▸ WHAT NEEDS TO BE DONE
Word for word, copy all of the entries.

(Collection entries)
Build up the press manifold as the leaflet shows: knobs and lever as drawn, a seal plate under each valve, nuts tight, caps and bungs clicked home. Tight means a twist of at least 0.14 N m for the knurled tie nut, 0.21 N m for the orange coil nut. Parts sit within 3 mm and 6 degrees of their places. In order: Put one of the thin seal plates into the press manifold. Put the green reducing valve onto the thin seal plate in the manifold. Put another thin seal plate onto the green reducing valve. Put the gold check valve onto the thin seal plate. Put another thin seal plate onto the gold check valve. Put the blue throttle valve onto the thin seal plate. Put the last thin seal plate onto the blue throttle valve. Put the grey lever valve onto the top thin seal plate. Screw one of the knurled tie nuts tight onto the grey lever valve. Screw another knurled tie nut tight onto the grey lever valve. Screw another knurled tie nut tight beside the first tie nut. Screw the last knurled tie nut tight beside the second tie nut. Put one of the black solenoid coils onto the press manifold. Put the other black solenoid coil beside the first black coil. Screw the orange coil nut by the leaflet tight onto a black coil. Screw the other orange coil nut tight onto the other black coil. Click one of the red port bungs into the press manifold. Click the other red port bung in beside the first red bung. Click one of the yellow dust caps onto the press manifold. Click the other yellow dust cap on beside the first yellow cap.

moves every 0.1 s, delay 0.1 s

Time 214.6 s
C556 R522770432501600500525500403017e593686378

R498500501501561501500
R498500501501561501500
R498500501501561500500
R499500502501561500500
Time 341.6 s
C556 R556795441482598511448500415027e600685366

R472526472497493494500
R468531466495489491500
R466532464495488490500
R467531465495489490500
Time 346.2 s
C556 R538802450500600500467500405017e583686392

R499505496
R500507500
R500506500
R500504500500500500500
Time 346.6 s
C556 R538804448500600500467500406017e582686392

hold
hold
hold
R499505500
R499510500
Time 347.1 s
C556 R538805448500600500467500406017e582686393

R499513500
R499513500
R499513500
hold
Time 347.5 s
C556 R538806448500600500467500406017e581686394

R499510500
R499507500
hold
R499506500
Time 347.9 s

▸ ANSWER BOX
Build up the press manifold as the leaflet shows: knobs and lever as drawn, a seal plate under each valve, nuts tight, caps and bungs clicked home. Tight means a twist of at least 0.14 N m for the knurled tie nut, 0.21 N m for the orange coil nut. Parts sit within 3 mm and 6 degrees of their places. In order: Put one of the thin seal plates into the press manifold. Put the green reducing valve onto the thin seal plate in the manifold. Put another thin seal plate onto the green reducing valve. Put the gold check valve onto the thin seal plate. Put another thin seal plate onto the gold check valve. Put the blue throttle valve onto the thin seal plate. Put the last thin seal plate onto the blue throttle valve. Put the grey lever valve onto the top thin seal plate. Screw one of the knurled tie nuts tight onto the grey lever valve. Screw another knurled tie nut tight onto the grey lever valve. Screw another knurled tie nut tight beside the first tie nut. Screw the last knurled tie nut tight beside the second tie nut. Put one of the black solenoid coils onto the press manifold. Put the other black solenoid coil beside the first black coil. Screw the orange coil nut by the leaflet tight onto a black coil. Screw the other orange coil nut tight onto the other black coil. Click one of the red port bungs into the press manifold. Click the other red port bung in beside the first red bung. Click one of the yellow dust caps onto the press manifold. Click the other yellow dust cap on beside the first yellow cap.

moves every 0.1 s, delay 0.1 s

Time 214.6 s
C556 R522770432501600500525500403017e593686378

R498500501501561501500
R498500501501561501500
R498500501501561500500
R499500502501561500500
Time 341.6 s
C556 R556795441482598511448500415027e600685366

R472526472497493494500
R468531466495489491500
R466532464495488490500
R467531465495489490500
Time 346.2 s
C556 R538802450500600500467500405017e583686392

R499505496
R500507500
R500506500
R500504500500500500500
Time 346.6 s
C556 R538804448500600500467500406017e582686392

hold
hold
hold
R499505500
R499510500
Time 347.1 s
C556 R538805448500600500467500406017e582686393

R499513500
R499513500
R499513500
hold
Time 347.5 s
C556 R538806448500600500467500406017e581686394

R499510500
R499507500
hold
R499506500
Time 347.9 s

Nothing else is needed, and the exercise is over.